Best Pigments and Colorants for Resin

There's a version of this hobby where you own four colorants and make beautiful things, and a version where you own forty and most of them sit in a drawer going hard. I've lived both. This is the list I'd hand myself three years ago — what's worth buying, in what order, and the stuff I'd skip.

Everything here is available in the US and Canada — Amazon, Michaels, or direct from the brand.

Infographic: which resin pigments are worth buying and which to skip


First purchase: a mica sampler set

Not one jar. A set. Color mixing in resin is harder than it sounds, and having 24 pre-made colors beats trying to mix teal from blue and yellow mica (it comes out muddy — ask me how I know).

Jacquard Pearl Ex is the premium option, and the pigment quality shows in fine jewelry work. Rolio and Let's Resin samplers are cheaper and honestly close in quality for most projects — 24 to 50 little jars, usually under $30 CAD.

One warning from my own shelf: I once grabbed no-name mica jars from Dollarama to save a few dollars. The color payoff was weak, and the grind was coarse enough that pendants came out faintly gritty on the back. Some cheap micas are great. That one wasn't, and at those prices you can't tell until you've poured. Stick to brands with reviews you can read.

Second: white and black opaque pigment

Boring. Essential. White turns any color pastel and opaque, black gives you depth and contrast, and between them they multiply your whole mica collection. A drop of white behind a translucent color layer is the difference between "craft project" and "product."

Castin' Craft opaque pigments are the classic — Michaels carries them, so does Amazon. Buy the bigger bottles; you'll use white faster than any other color you own. I go through roughly three whites for every one of anything else.

Third: a small liquid pigment kit

For solid, repeatable colors — the kind you need when someone orders three matching pairs of earrings — liquid pigment beats mica. It mixes in evenly with no streaks and no settling, so batch two looks like batch one.

Let's Resin and Limino both sell 15–20 bottle kits. They're concentrated: 2–3 drops per 1 oz (30 ml) does it, and going far past that risks a soft cure (how much is too much).

Fourth, maybe: alcohol inks

Beautiful, but specialized.
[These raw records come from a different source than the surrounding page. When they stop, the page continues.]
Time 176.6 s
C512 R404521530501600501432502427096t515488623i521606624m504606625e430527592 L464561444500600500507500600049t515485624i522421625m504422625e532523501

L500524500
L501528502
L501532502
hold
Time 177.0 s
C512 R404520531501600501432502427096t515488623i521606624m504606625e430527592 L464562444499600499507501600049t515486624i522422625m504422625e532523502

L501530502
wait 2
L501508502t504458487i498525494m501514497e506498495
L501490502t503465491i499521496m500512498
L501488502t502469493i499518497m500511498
If you're not doing petri art, dyed "agate" slices, or flowing abstract pieces, you may not need them at all.

If you are: Piñata inks are the resin-world standard, Ranger (Tim Holtz) inks are everywhere in craft stores. Start with three colors plus Piñata Blanco — the white is what makes petri effects sink and lace. Skip the 50-bottle ink sets; I bought one early on and used maybe six colors before the rest dried out in their bottles. That's real money evaporating in a drawer.

Worth a jar: glow powder

Glow-in-the-dark powder is a genuine crowd-pleaser at markets — kids gravitate to the glow pieces like moths. Buy strontium aluminate powder specifically, not zinc sulfide. Zinc glows for a few minutes; strontium glows all night. Full glow guide here.


What I'd skip entirely

Giant glitter tubs (you'll use a pinch a year), craft-store dye kits that don't say resin-compatible anywhere on the label, and anything water-based. Food coloring and watercolor inks will stop your resin curing — that's not a style choice, it's chemistry (what happens when resin doesn't cure).
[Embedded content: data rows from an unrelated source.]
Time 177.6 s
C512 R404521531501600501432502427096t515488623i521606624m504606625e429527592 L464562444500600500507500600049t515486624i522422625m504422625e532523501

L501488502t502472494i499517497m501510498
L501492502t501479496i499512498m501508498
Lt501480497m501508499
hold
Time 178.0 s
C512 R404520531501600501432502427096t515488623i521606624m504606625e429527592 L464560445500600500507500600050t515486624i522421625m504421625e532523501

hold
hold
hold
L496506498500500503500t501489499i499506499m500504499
And eyeshadow — fine as a fun experiment, not as a plan. Crushed shadow is mica plus binders and oils, and the binders sometimes leave a faint haze.
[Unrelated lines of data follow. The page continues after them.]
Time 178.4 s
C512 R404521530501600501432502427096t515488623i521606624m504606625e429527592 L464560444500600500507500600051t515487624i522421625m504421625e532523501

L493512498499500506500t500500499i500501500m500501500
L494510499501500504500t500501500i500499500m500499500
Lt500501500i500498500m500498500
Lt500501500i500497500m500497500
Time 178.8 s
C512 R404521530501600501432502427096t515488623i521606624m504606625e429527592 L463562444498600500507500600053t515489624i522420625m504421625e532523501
The whole starter list, priced out

A mica sampler (~$25), white and black opaques (~$20), and a small liquid kit (~$25) — that's about $70 CAD and it covers pearly, pastel, solid, and dark looks across basically every project type. Add inks and glow powder when a specific project demands them, not before.

Pair the pigments with a couple of well-made molds and you're set for months of pouring. The colorant matters, but the mold surface is what makes the color shine — literally. A glossy mold does half your finishing work for you.

What's in your pigment drawer that you actually reach for every week? I'm always curious whether other makers converge on the same four or five workhorses I did.